Now, as I have already bitched about not having time to read said magazines, I will resist doing so again. Most of these magazines have websites that are very worth while, as do Bitch and Colors, which I try to buy at Reading Frenzy. But in particular check out Cabinet’s this month. it has some fun online writing plus the “Out of Site” links are particularly good, including Maps of the London Underground from 1889 to present, the Sound Mirrors of Greatstone, Kent and Adult Movie Posters of the 1960s and 1970s.

But not forgotten

October 24th, 2003

Earlier today I went a-huntin’ (or a-googlin’) online for pictures of modern Chinese funerary paper goods. This was sparked by a passage read in Dancing on the Grave which talked about these items and how the paper representations of everyday items made for the dead had moved from being simple cutouts of servants and say, pots, to elaborate three dimensional paper servants, motorbikes, CD players and so on. These items are purchased by the family of the dearly departed and burnt so that these items can make their way the underworld to the departed in question for their use in the afterlife.

Pretty much no luck. Except for an online article about Hell Money by, of all people, cat yronwode.

For those unfamiliar with cat, she was the editor-in-chief for the late comic book company Eclipse, which used to publish Zot! among many other fine comics. It seems ever since I started trolling the internet, I will time and again stumble over cat’s site an its myriad of article including Freemasonry for Women. I find this constant re-acquaintance with cat’s web presence oddly comforting.

Most wonderful time of the year

October 23rd, 2003

Well! I dropped into Freddie’s to pick up pitas and coconut milk and was greeted with the sight of Christmas decorations. Not some discreet beginning display of some lights and bulbs, but full on artifical trees decoratated and blinking, wrapping paper, the Singing Bass and so on.

Just as well Kip wasn’t with me: he would’ve been reduced to sputtering fury and disgust. And I in turn would’ve had the overwhelming impulse to pat his arm and lead him away as I turned to smile apologetically at people and explain about his condition.

Not that he is without his point. I was raised by the rule that the Christmas season did not begin until the end of the MacyÕs Day parade. When Santa officially came to town. Until then, no Christmas decorations in any shape or form. I like that really, it made Christmas seem more special as opposed to tiresome. Besides, who could think of Christmas until Thanksgiving had been successfully executed?

But today was the the first time I saw Halloween decorations so thoroughly mixed amongst the flashing Christmas trees. And I felt a small glimmer of approval.

I mean, here were our country’s two holidays of death co-mingled in cheerful display. Because though Christmas is the birth of Jesus, the main message I get is “Hooray! The blood sacrifice is born!” For I learned that Christ died before I ever heard he had been born. After all, until I was six, Santa dominated December.

Then again, there’s Norway

October 22nd, 2003

As I find most U.S. news reporting painful to endure, I tend to go to the
BBC website
to get the scoop. And since I usually
don’t have time to read it all, I listen to the audio
programs
.

Unfortunately for a while I couldn’t because of some conflict between Real Player and some other program or extension on my computer at work.

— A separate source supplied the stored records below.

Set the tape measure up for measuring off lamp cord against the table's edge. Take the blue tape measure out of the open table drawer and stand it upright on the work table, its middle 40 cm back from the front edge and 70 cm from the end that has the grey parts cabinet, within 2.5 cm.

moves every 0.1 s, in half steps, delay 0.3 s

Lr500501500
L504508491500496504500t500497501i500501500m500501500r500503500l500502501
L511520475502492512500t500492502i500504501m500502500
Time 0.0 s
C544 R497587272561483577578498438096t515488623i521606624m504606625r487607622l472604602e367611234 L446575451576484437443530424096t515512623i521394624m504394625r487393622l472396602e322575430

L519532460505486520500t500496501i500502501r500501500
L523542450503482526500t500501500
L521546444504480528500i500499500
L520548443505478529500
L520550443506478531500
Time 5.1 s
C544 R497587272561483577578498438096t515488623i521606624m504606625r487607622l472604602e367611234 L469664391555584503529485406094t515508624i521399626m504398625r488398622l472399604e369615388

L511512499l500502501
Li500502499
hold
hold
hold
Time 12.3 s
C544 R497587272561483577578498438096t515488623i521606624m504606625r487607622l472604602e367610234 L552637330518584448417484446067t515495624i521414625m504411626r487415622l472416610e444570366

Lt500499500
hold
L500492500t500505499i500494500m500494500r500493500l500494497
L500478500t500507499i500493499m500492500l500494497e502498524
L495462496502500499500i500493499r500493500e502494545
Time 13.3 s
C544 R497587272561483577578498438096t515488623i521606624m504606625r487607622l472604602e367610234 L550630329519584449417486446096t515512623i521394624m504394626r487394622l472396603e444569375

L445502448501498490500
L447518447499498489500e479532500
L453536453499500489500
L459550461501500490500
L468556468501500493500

But the BBC has a new web interface radio player that works splendidly.

Just in time too, for I got to hear President Bush reassure Indonesian Islamic leaders in Bali that the U.S. is not anti-Islamic, that the war against terrorism is not a war against Islam. Even better was the slight involuntary chuckle for BBC correspondent Rachel Harvey when reporting the surprised reaction of one of the Islamic leaders: “Did you know President Bush took detailed notes? I think this is a positive sign.”

I just love the BBC’s formal delivery and stellar word choice, doubly so when they break form.

But anyway, Norway. When I went the BBC’s front
page one of the factoids I gleaned, beyond the fact that some
yahoo went over Niagara Falls
, was that Norway
has awarded a resident witch a business development grant
so she can “
tell fortunes, teach magic tricks at corporate seminars, and offer potions and
creams to cure for problems ranging from sleeplessness to bad habits.”